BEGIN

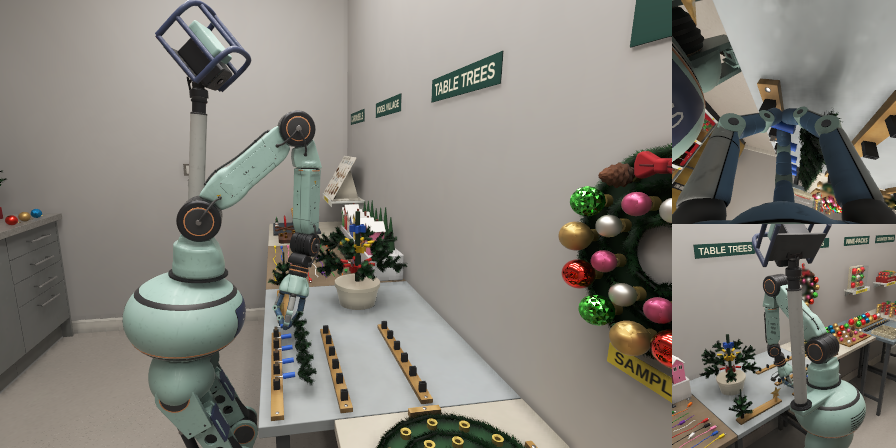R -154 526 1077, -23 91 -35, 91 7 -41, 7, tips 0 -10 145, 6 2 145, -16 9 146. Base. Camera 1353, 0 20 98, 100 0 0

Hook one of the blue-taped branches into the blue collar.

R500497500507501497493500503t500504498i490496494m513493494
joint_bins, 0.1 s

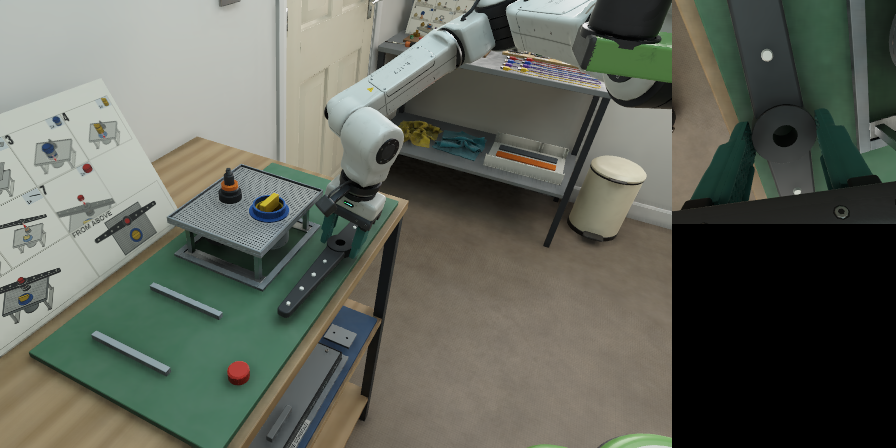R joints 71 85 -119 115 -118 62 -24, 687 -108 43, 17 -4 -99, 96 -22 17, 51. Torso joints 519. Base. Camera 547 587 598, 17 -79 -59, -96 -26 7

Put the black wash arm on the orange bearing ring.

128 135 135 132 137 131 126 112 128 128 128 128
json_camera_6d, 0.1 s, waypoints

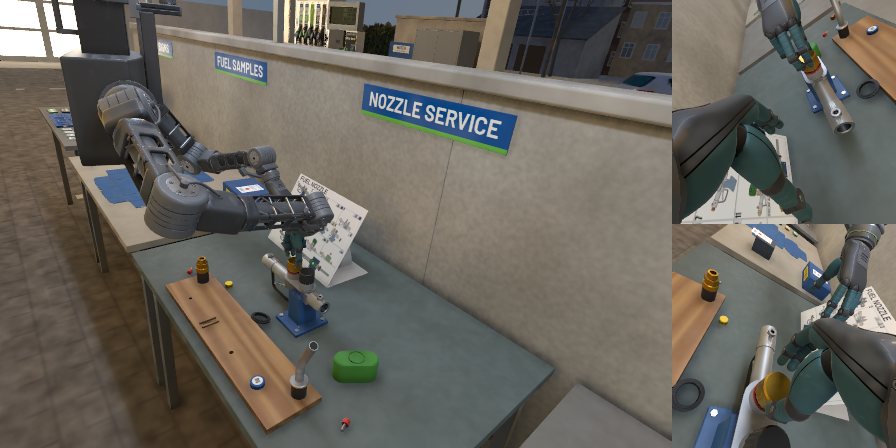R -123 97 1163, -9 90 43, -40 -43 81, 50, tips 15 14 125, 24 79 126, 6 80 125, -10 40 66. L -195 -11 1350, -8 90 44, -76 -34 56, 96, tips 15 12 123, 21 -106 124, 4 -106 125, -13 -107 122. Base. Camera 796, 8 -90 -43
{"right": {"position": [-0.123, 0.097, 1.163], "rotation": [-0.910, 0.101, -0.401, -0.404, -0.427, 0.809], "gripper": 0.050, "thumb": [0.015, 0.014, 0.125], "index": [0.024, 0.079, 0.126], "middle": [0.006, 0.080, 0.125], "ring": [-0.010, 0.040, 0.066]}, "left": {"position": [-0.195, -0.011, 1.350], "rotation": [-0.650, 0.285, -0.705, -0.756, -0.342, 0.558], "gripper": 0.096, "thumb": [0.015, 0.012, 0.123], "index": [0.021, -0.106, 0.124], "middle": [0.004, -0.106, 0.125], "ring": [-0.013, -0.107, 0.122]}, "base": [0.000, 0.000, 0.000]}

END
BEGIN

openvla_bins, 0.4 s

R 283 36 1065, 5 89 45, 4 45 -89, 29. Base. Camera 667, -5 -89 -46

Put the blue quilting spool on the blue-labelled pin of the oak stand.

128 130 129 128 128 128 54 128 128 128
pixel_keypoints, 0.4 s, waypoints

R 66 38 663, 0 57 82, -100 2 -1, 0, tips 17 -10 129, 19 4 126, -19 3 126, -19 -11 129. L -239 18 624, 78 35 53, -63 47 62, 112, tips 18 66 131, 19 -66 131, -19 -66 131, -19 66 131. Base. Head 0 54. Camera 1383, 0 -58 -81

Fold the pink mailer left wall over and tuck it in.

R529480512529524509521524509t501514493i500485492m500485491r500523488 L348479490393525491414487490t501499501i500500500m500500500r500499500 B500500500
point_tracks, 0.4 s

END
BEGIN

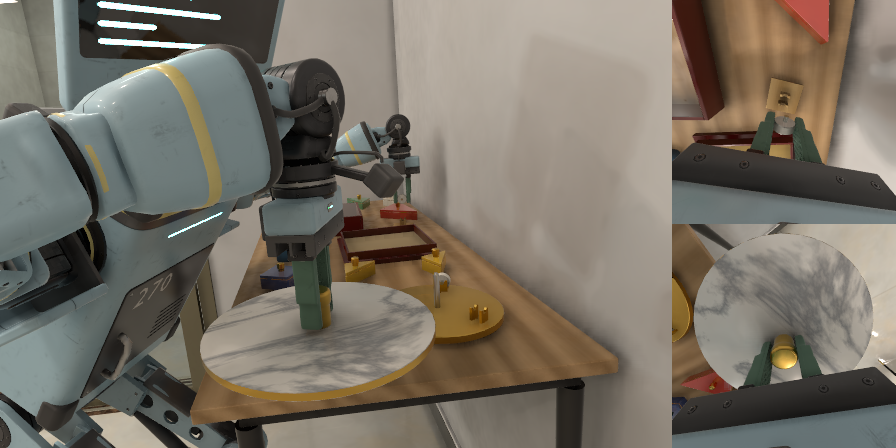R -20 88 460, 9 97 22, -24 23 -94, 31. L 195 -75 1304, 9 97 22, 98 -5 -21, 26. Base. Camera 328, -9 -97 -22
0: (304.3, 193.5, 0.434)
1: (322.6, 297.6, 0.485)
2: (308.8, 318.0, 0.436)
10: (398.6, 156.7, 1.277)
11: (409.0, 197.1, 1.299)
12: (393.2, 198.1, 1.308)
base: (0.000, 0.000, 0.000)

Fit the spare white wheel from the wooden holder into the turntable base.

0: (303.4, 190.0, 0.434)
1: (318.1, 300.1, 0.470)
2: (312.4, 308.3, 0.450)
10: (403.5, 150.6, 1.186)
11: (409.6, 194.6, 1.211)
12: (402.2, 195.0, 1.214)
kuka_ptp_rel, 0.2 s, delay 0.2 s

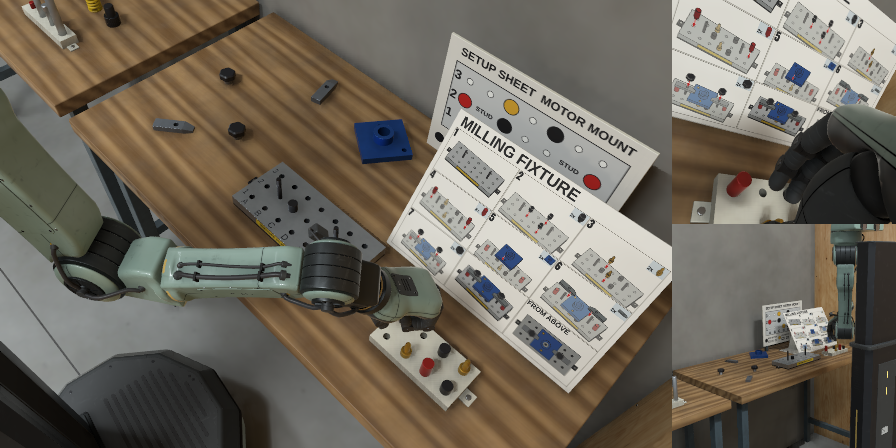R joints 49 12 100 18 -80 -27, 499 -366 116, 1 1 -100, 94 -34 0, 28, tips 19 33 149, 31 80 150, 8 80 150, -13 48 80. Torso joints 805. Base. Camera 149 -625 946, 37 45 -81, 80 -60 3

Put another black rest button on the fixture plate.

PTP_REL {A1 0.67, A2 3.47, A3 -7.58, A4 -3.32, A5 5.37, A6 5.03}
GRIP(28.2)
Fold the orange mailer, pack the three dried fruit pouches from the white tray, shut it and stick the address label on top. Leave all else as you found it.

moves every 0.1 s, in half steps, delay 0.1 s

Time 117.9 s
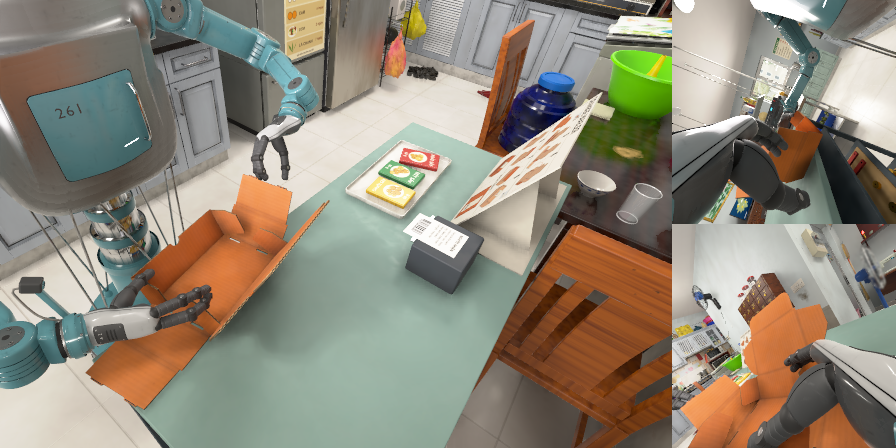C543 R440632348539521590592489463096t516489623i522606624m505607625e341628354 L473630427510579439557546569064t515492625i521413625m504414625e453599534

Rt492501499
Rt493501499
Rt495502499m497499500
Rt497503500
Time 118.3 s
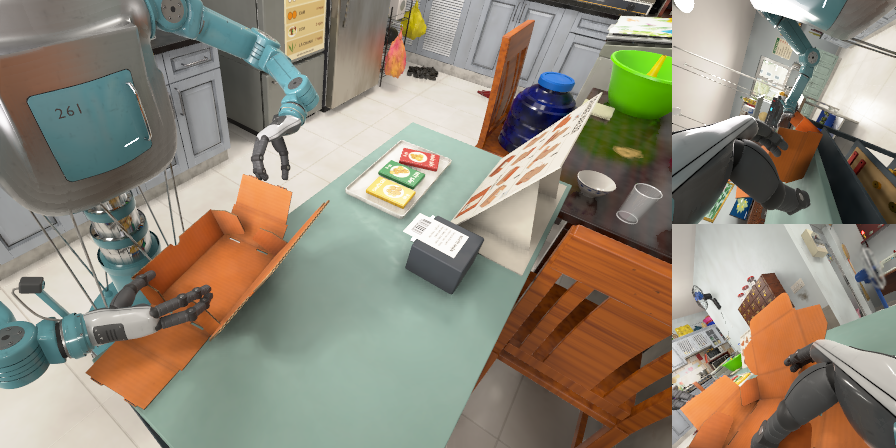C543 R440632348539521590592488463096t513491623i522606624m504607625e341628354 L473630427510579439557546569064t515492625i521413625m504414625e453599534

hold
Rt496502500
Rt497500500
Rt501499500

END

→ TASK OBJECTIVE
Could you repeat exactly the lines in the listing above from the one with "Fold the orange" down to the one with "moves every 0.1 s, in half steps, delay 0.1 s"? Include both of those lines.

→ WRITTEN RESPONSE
Fold the orange mailer, pack the three dried fruit pouches from the white tray, shut it and stick the address label on top. Leave all else as you found it.

moves every 0.1 s, in half steps, delay 0.1 s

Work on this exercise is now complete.